Evolution: Where AI Is Evolving, Not Exploding

“Not every AI application is gonna be truly transformative… there’s gonna be a series of incremental improvements in many different areas.” – James Deaker

There are parts of ad tech that AI will keep nudging forward without rewriting the whole playbook. Deaker likens it to a new model year for a car. The car might look sleeker, maybe has a bigger screen, but it still drives the same.

Where is this true for AI in Ad Ops:

  • Ad serving mechanics
  • Audience segmentation and clustering
  • Forecasting and inventory management
  • Reporting and dashboards

These won’t be areas where AI suddenly turns everything upside down.

Will it be useful? Yes. Job-ending? No. Workflow-breaking? Definitely not.

The mandate here is pretty straightforward: Don’t burn all your energy on tweaks. Hold vendors accountable for the small gains, but don’t reorganize your entire workflow around them.

Revolution: Where Ops Gets Rewritten

“The tasks that now take 5, 10, 20 different steps for an ad operations team are gonna be compressed… we have a command to start the task, we’re gonna look at the output to check that it executed correctly.” – James Deaker

This is where the shift occurs and where ops leaders need to pay attention.

A new infrastructure layer will emerge around how AI systems communicate with each other.
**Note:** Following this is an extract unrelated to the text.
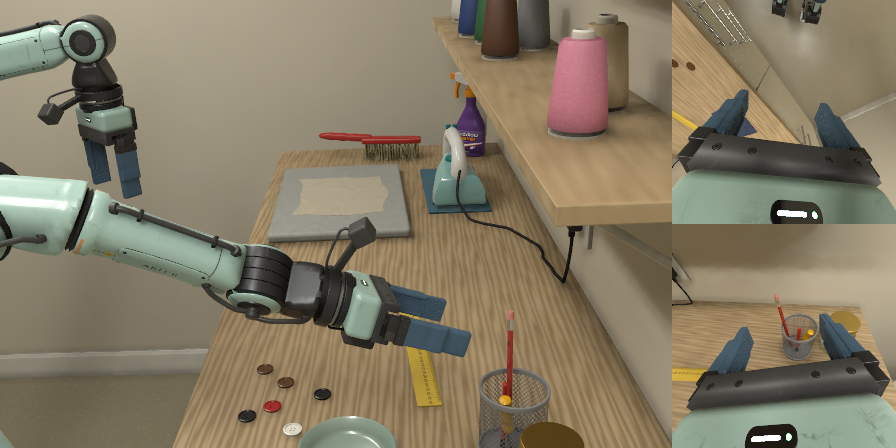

This is where the Advertising Context Protocol (AdCP), sitting on top of the Model Context Protocol, will act as a USB-C plug for advertising workflows so buyer-side and seller-side agents can speak cleanly.

But we will see bigger shifts in the actual work:

  • Creative generation at scale
    We’re no longer talking about a few assets. We’re talking hundreds or thousands of creatives per campaign, more than any human can manually review.
  • Workflow compression
    Those 5-, 10-, 20-step processes? Reduced to a prompt and a review step. Humans move from doers to verifiers.
  • Execution agents
    Agents begin acting independently, requiring a fresh layer of guardrails, QA, and oversight.
  • Client-facing protocols changing
    This is where AI starts standing in for humans. And when it fails? Emotional intelligence becomes the real differentiator.

Across all these changes, ad ops work moves from execution to oversight. From pushing buttons to making decisions. And that shift is where ops leaders will bring the most value.

What does that mean for ad ops?

  • from reviewing a handful of creatives to hundreds or thousands generated on the fly
  • from clicking through 20-step workflows to prompting an agent and reviewing the output
  • from humans approving every action to execution agents acting with far less hand-holding

“This is going to move beyond the level that humans can review,” he says. Spot-checking will become the new QA.

Where It’s Still Too Early to Tell

“You might expect a million impressions a day and get a forecast saying three million… is that an error or does the AI agent know something that you don’t?” – James Deaker

But there are still so many unknowns. This is the spot on the map where AI could either unlock value or introduce chaos.

For example:

  • AI vs. AI arms races – Verification tools adopting AI. The fraudsters doing the same. And neither side slowing down.
  • Black-box behavior – Systems generating forecasts or decisions way outside human expectation. Are they wrong — or seeing something we can’t yet contextualize?
  • Agent-to-agent “collusion” – Two agents inventing their own communication protocol without any human knowing it’s happening.
  • The Waymo moment – Fifty autonomous cars showing up to one cul-de-sac because users figured out how to trigger them. The advertising version of that? Still unknown — but inevitable.

What This Means For Ad Ops

“Adopt AI. Do not fear it… lead. Take ownership in this area before others do.” – James Deaker

  1. It’s time to double down on the skills AI can’t mimic.
  2. Start building your guardrails now, rather than waiting for your vendors to do it.
  3. Supervise more than you execute.

Let’s keep it real. When the bots break, your clients aren’t going to call another bot.